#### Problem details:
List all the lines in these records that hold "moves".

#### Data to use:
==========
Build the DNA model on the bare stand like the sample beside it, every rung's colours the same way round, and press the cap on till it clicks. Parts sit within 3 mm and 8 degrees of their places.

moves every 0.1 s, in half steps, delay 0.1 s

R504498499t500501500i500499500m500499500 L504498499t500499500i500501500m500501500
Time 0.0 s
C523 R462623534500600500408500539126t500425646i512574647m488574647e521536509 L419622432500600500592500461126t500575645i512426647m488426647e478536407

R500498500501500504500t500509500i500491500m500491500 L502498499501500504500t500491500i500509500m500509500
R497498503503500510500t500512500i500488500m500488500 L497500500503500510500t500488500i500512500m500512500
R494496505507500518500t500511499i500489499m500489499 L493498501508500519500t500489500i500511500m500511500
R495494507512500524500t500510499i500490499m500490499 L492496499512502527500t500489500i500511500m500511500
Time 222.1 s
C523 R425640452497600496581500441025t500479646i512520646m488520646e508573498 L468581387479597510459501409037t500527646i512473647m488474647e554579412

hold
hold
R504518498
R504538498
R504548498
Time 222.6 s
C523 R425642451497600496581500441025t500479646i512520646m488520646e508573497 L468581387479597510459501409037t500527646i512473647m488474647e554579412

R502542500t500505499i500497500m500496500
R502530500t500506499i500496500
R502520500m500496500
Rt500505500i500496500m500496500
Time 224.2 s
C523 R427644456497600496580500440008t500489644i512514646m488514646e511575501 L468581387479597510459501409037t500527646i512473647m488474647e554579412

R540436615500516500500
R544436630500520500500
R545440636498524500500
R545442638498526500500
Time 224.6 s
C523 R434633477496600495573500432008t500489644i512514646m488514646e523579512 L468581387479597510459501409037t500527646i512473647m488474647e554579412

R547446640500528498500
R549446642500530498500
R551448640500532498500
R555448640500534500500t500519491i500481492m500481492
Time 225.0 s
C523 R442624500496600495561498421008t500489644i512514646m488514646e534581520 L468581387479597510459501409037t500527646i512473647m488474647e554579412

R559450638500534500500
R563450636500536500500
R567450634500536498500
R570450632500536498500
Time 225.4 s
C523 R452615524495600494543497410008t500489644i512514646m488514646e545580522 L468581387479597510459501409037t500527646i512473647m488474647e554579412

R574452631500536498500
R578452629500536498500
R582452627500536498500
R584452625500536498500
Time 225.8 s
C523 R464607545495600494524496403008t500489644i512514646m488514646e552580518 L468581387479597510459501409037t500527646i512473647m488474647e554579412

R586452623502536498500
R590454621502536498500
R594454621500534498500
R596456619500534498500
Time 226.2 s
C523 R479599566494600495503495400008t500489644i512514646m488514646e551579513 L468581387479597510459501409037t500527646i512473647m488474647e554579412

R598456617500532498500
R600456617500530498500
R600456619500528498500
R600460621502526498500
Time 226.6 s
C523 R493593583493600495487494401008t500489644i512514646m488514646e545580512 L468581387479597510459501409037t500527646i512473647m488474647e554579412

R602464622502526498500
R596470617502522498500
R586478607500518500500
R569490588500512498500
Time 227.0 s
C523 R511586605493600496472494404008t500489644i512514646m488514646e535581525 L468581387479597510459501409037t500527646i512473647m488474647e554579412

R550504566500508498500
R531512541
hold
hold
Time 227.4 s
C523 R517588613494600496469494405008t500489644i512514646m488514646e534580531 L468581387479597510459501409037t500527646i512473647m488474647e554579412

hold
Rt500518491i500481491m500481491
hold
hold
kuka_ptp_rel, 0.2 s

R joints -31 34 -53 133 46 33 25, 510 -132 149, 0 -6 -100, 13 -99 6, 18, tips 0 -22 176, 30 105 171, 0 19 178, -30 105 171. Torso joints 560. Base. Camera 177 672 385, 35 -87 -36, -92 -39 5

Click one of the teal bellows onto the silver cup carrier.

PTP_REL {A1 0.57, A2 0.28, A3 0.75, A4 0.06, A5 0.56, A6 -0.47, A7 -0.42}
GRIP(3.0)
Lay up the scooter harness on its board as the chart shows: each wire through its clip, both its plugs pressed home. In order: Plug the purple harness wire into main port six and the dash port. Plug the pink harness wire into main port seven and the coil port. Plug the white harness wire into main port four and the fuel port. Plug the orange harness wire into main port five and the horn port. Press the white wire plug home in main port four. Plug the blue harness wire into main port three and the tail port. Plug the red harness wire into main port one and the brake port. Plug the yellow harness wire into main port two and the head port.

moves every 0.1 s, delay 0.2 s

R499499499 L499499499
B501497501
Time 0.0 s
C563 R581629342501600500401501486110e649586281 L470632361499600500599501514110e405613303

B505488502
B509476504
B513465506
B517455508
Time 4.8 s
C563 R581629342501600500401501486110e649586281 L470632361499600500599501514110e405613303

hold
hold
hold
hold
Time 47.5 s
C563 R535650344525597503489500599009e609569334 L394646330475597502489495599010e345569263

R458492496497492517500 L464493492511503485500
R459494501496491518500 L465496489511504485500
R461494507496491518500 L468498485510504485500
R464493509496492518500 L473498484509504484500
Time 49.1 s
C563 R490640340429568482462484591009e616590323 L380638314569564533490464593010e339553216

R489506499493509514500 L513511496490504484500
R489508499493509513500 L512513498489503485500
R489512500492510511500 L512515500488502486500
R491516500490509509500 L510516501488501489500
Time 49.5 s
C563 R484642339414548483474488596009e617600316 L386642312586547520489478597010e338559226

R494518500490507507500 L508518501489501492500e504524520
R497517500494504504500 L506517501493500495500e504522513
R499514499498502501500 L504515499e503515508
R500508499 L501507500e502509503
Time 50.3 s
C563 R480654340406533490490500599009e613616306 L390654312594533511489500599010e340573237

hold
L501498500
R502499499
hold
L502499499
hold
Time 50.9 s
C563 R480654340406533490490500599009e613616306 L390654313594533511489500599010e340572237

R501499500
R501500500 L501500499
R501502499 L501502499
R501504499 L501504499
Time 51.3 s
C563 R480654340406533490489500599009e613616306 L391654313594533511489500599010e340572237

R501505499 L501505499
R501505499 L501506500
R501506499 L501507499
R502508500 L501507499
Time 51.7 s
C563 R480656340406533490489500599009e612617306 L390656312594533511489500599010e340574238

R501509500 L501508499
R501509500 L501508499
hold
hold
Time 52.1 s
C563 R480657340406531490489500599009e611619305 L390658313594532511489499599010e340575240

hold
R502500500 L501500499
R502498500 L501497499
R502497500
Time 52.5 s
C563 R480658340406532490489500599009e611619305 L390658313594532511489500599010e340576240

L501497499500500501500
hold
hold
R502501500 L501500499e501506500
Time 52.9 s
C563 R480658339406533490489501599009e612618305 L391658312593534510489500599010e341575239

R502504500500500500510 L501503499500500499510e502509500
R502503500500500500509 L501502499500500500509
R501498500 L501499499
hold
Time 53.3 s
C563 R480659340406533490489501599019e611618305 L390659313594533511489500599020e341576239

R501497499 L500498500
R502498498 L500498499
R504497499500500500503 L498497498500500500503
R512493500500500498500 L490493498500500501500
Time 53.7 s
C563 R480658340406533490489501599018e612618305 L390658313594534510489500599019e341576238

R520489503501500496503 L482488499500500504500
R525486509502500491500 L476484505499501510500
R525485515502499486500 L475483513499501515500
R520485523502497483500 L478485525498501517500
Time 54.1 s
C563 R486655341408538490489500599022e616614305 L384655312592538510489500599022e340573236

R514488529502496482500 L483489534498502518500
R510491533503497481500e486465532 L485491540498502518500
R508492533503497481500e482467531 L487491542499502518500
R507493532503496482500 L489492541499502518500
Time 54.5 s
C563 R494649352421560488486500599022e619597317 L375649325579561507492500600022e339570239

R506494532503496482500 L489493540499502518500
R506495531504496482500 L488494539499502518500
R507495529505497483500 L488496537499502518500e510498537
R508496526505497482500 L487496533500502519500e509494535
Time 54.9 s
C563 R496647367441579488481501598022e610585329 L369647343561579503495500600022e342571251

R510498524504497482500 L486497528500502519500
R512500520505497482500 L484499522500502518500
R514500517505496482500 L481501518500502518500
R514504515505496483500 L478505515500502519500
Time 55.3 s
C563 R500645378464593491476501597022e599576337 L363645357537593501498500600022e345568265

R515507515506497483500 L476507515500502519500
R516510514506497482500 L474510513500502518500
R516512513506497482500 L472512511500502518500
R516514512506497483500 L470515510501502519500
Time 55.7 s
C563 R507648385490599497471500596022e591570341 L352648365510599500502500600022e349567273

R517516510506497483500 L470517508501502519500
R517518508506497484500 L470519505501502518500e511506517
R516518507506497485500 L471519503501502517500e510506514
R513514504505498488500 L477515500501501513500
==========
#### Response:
moves every 0.1 s, in half steps, delay 0.1 s
moves every 0.1 s, delay 0.2 s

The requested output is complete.